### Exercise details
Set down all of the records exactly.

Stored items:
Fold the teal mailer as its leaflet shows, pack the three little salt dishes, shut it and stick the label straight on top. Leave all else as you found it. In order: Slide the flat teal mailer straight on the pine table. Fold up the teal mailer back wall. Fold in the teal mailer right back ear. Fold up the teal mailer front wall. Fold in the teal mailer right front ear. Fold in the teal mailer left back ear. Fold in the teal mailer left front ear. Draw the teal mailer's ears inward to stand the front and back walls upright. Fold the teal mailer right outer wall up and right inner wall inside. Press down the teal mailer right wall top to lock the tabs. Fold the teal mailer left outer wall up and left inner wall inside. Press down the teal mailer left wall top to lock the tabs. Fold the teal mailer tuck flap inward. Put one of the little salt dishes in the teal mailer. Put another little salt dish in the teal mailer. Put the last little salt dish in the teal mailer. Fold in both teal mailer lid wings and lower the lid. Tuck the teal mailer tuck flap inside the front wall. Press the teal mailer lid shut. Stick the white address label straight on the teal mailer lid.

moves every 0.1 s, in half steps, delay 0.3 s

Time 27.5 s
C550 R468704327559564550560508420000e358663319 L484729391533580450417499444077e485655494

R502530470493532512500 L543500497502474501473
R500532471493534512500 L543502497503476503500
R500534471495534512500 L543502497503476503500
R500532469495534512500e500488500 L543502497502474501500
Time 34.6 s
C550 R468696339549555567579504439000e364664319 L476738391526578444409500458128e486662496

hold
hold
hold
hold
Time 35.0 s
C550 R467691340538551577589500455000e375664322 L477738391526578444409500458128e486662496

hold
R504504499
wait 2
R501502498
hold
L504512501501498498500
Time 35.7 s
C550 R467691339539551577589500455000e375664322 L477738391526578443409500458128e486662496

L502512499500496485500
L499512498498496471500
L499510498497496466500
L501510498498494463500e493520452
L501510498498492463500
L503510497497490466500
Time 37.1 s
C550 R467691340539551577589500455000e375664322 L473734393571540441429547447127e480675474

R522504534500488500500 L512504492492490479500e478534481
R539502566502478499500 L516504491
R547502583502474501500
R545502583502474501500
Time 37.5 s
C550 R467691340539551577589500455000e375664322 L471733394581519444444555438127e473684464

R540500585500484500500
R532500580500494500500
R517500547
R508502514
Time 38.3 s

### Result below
Fold the teal mailer as its leaflet shows, pack the three little salt dishes, shut it and stick the label straight on top. Leave all else as you found it. In order: Slide the flat teal mailer straight on the pine table. Fold up the teal mailer back wall. Fold in the teal mailer right back ear. Fold up the teal mailer front wall. Fold in the teal mailer right front ear. Fold in the teal mailer left back ear. Fold in the teal mailer left front ear. Draw the teal mailer's ears inward to stand the front and back walls upright. Fold the teal mailer right outer wall up and right inner wall inside. Press down the teal mailer right wall top to lock the tabs. Fold the teal mailer left outer wall up and left inner wall inside. Press down the teal mailer left wall top to lock the tabs. Fold the teal mailer tuck flap inward. Put one of the little salt dishes in the teal mailer. Put another little salt dish in the teal mailer. Put the last little salt dish in the teal mailer. Fold in both teal mailer lid wings and lower the lid. Tuck the teal mailer tuck flap inside the front wall. Press the teal mailer lid shut. Stick the white address label straight on the teal mailer lid.

moves every 0.1 s, in half steps, delay 0.3 s

Time 27.5 s
C550 R468704327559564550560508420000e358663319 L484729391533580450417499444077e485655494

R502530470493532512500 L543500497502474501473
R500532471493534512500 L543502497503476503500
R500534471495534512500 L543502497503476503500
R500532469495534512500e500488500 L543502497502474501500
Time 34.6 s
C550 R468696339549555567579504439000e364664319 L476738391526578444409500458128e486662496

hold
hold
hold
hold
Time 35.0 s
C550 R467691340538551577589500455000e375664322 L477738391526578444409500458128e486662496

hold
R504504499
wait 2
R501502498
hold
L504512501501498498500
Time 35.7 s
C550 R467691339539551577589500455000e375664322 L477738391526578443409500458128e486662496

L502512499500496485500
L499512498498496471500
L499510498497496466500
L501510498498494463500e493520452
L501510498498492463500
L503510497497490466500
Time 37.1 s
C550 R467691340539551577589500455000e375664322 L473734393571540441429547447127e480675474

R522504534500488500500 L512504492492490479500e478534481
R539502566502478499500 L516504491
R547502583502474501500
R545502583502474501500
Time 37.5 s
C550 R467691340539551577589500455000e375664322 L471733394581519444444555438127e473684464

R540500585500484500500
R532500580500494500500
R517500547
R508502514
Time 38.3 s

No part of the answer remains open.